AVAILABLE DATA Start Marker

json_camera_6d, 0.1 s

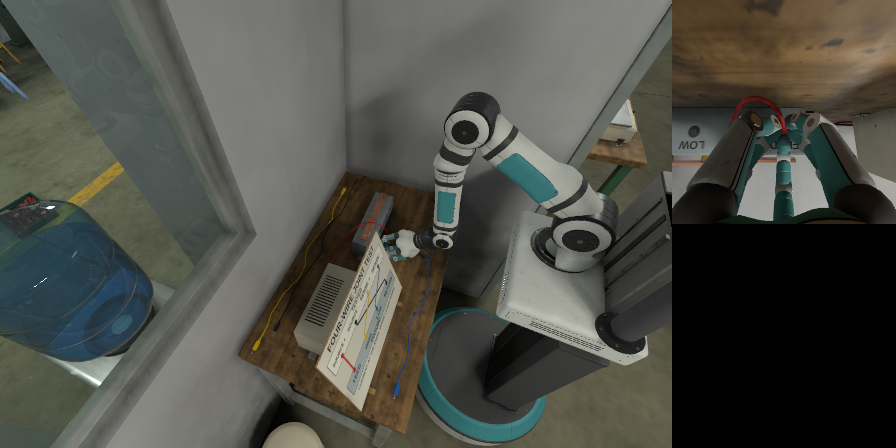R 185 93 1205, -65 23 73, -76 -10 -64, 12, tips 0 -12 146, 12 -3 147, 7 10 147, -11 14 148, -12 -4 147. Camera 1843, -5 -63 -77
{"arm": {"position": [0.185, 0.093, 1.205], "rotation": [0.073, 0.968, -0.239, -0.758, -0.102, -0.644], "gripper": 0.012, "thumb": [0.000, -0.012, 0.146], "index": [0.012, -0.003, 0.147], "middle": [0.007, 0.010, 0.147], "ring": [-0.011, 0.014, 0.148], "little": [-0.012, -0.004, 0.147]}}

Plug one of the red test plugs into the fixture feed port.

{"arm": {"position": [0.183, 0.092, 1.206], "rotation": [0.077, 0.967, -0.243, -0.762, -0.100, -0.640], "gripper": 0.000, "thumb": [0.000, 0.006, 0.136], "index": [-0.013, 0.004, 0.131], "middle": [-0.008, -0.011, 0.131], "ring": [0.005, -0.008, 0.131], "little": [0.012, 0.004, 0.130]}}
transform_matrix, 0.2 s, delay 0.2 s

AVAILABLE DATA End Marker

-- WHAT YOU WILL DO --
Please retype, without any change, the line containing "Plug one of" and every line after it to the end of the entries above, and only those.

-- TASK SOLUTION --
Plug one of the red test plugs into the fixture feed port.

{"arm": {"position": [0.183, 0.092, 1.206], "rotation": [0.077, 0.967, -0.243, -0.762, -0.100, -0.640], "gripper": 0.000, "thumb": [0.000, 0.006, 0.136], "index": [-0.013, 0.004, 0.131], "middle": [-0.008, -0.011, 0.131], "ring": [0.005, -0.008, 0.131], "little": [0.012, 0.004, 0.130]}}
transform_matrix, 0.2 s, delay 0.2 s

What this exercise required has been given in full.